Christner, Brent J., Royston-Bishop, George, Foreman, Christine M., Arnold, Brianna R., Tranter, Martyn, Welch, Kathleen A., Lyons, Berry W… (2006). Conditions limnologiques dans le lac sous-glaciaire Vostok, Antarctique, Limnologie et océanographie , 51(6), 2485-2501.

Karl, DM, Bird, DF, Bjorkman, K., Houlihan, T., Shackelford, R., Tupas, L. (1999). Microorganismes dans la glace accumulée du lac Vostok, Antarctique, Association américaine pour l'avancement de la science , 286(5447), 2144-2147.

Kelly, N., Metaxas, A., Butterfield, David. (2007). Modèles spatiaux et temporels de colonisation par les invertébrés des évents hydéothermiques des grands fonds sur la crête Juan de Fuca, Pacifique NE, Aquatic Biology , 1 (1-16), 1-16.

Oreskes, Naomi. (2003).
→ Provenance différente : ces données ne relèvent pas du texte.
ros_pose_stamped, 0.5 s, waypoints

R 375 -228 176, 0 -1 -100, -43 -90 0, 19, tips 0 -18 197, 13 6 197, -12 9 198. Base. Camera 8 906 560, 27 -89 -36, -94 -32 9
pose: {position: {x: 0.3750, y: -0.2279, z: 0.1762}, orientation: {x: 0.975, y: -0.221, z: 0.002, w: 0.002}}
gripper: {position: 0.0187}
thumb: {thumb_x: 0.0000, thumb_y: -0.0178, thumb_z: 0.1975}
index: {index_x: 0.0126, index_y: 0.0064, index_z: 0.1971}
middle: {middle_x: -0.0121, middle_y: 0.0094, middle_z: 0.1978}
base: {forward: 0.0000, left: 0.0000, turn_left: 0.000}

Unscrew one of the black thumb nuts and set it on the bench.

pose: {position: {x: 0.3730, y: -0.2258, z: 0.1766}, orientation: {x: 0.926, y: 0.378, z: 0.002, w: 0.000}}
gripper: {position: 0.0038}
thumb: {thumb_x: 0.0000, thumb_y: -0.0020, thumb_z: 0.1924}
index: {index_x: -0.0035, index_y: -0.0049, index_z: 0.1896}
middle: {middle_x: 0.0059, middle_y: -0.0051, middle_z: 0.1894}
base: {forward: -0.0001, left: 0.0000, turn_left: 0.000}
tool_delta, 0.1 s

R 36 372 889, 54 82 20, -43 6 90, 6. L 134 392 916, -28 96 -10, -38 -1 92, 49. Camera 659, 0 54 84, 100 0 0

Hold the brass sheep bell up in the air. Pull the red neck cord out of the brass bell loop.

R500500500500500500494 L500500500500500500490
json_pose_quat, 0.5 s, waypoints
Un contexte de motivation : recherche océanographique de la marine américaine et découverte de sources hydrothermales au fond de la mer, Social Studies of Science , 33(5), 697-742.

Priscu, John C., Adams, Edward E., Lyons, Berry W., Voytek, Mary A., Mogk, David W., Brown, Robert L., McKay, Christopher P… (1999). Géomicrobiologie de la glace sous-glaciaire au-dessus du lac Vostok, Antarctique, Association américaine pour l'avancement de la science , 286(5447), 2141-2144.

Siegert, Martin, J. (1999). Lac Vostok en Antarctique : des spécialistes dans des disciplines allant de la glaciologie à l'ingénierie se préparent à explorer le plus grand lac sous-glaciaire du monde, American Scientist , 87(6), 510-517.